Tortoise & Bonnie 'Prince' Billy

The Brave and The Bold
Overcoat Recordings

 

 

Eerie, saturated synth lines start the song, straight off an '80s horror-flick soundtrack. The band settles into a pulsing, sinister shuffle. You've heard these words before, but never with this sense of emptiness and defeat: "Roy Orbison singing for the lonely / Hey that's me and I want you only / Don't turn me home again / I just can't face myself alone again."

 

 

The song of course is Springsteen's "Thunder Road," in a startling, necessary reinterpretation by Bonnie 'Prince' Billy (a.k.a. Will Oldham) and Tortoise -- a centerpiece in their collaborative covers album, The Brave and The Bold.

 

The project of pairing these two anomalies of indie music began over four years ago, with the idea of covering "Thunder Road" and Elton John's "Daniel," but turned into a larger project, recorded at the end of 2004. Since then, Tortoise has toured backing legendary producer Daniel Lanois, and Oldham has released Superwolf, a collaboration with guitarist Matt Sweeney (Chavez, Zwan).

 

As the other anchor on the recording, "Daniel" is equally remarkable -- both tracks are "super mutants of music," as Tortoise's Dan Bitney says.

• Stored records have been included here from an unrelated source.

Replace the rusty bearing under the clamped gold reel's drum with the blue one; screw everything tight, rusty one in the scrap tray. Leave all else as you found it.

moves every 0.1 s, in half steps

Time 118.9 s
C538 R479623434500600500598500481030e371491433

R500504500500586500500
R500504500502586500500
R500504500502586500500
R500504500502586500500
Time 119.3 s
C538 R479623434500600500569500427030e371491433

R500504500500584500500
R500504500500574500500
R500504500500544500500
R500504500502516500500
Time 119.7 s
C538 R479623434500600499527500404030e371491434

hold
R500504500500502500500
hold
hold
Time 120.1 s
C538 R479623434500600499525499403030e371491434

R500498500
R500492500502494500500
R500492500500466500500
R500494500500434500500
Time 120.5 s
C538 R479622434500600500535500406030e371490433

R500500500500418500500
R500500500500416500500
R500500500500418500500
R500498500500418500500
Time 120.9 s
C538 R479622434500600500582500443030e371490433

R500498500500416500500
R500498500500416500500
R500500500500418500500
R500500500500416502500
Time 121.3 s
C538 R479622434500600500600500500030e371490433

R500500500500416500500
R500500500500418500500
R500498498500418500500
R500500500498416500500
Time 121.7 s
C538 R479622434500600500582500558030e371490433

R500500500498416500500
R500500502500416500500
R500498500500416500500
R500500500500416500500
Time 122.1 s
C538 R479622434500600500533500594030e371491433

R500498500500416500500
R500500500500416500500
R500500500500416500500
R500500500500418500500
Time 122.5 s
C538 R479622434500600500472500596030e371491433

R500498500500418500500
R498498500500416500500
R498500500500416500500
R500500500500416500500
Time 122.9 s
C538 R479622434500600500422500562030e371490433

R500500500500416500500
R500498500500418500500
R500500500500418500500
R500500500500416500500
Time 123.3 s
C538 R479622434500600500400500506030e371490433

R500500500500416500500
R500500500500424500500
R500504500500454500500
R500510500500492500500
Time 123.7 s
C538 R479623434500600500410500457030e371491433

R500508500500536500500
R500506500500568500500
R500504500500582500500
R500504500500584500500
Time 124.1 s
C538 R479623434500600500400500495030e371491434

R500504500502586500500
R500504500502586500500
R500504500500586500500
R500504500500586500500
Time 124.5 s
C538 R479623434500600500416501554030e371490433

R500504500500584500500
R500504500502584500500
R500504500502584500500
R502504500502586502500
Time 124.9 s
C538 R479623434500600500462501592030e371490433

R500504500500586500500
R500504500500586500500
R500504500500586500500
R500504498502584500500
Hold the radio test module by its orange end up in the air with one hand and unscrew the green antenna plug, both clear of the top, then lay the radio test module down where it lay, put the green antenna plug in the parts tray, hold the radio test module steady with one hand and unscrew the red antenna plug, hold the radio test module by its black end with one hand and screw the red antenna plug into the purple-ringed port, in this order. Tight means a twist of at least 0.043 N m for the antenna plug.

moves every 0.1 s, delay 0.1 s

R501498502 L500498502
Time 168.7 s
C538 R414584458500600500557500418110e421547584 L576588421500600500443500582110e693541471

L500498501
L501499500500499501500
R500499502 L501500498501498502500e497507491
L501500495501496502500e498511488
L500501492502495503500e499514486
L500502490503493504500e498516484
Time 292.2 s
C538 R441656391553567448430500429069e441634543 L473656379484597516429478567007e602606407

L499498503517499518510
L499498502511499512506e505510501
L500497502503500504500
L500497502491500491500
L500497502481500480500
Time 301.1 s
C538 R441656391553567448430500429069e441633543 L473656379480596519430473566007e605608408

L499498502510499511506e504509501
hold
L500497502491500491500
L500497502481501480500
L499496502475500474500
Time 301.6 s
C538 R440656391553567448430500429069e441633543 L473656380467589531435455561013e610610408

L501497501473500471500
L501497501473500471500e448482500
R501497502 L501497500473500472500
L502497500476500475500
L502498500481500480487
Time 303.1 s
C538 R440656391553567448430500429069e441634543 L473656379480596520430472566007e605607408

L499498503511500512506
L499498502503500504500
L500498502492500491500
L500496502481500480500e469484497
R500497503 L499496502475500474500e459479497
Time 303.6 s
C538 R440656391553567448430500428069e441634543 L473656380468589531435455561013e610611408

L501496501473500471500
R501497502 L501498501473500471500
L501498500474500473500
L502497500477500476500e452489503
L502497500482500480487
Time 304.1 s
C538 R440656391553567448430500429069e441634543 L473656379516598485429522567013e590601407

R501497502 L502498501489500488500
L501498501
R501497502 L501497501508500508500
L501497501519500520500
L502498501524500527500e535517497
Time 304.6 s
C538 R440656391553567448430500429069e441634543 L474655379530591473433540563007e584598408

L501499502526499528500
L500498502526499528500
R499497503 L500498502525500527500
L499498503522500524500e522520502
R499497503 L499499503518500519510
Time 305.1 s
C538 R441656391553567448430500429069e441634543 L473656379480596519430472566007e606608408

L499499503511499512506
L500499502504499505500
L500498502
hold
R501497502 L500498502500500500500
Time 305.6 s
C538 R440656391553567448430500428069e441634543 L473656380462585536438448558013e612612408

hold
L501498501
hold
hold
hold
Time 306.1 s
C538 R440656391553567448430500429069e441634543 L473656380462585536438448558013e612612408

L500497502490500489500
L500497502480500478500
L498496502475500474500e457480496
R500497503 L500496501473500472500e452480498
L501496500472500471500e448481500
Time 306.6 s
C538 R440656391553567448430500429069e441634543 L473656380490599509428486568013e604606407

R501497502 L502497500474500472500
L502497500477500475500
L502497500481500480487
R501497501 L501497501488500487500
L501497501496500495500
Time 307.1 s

If you played a sking CD of Paul Simon's Graceland through a tiny boombox with blown speakers while singing Elton's lyrics into an oil drum, you'd be getting close. Oldham's voice breaks a little on the high notes, and it sounds right. The whole package is a sound from outer space, or a warehouse in the bad part of town -- delicate while bombastic.

 

The rest of the record covers a broad swath, from Devo and The Minutemen to the pounding "Love Is Love" by Lungfish. Oldham sings in Brazilian Portuguese on "Cravo E Canela," by Milton Nascimento -- how convincingly, I'm not qualified to judge. As with most of Oldham's collaborations, he seems firmly in the driver's seat throughout.

 

The Dave Hanner song "Pancho" is particularly lovely, riding a creamy Fender Rhodes piano into mid-'70s Todd Rundgren ballad territory, while "Calvary Cross" (Richard Thompson) gets a Neil Young and Crazy Horse treatment. Appropriate, perhaps, since Oldham's perverse and wide-ranging talent places him at least in the running to be the Neil Young of his generation. But maybe it's just the shaky voice and appetite for surreal cover art.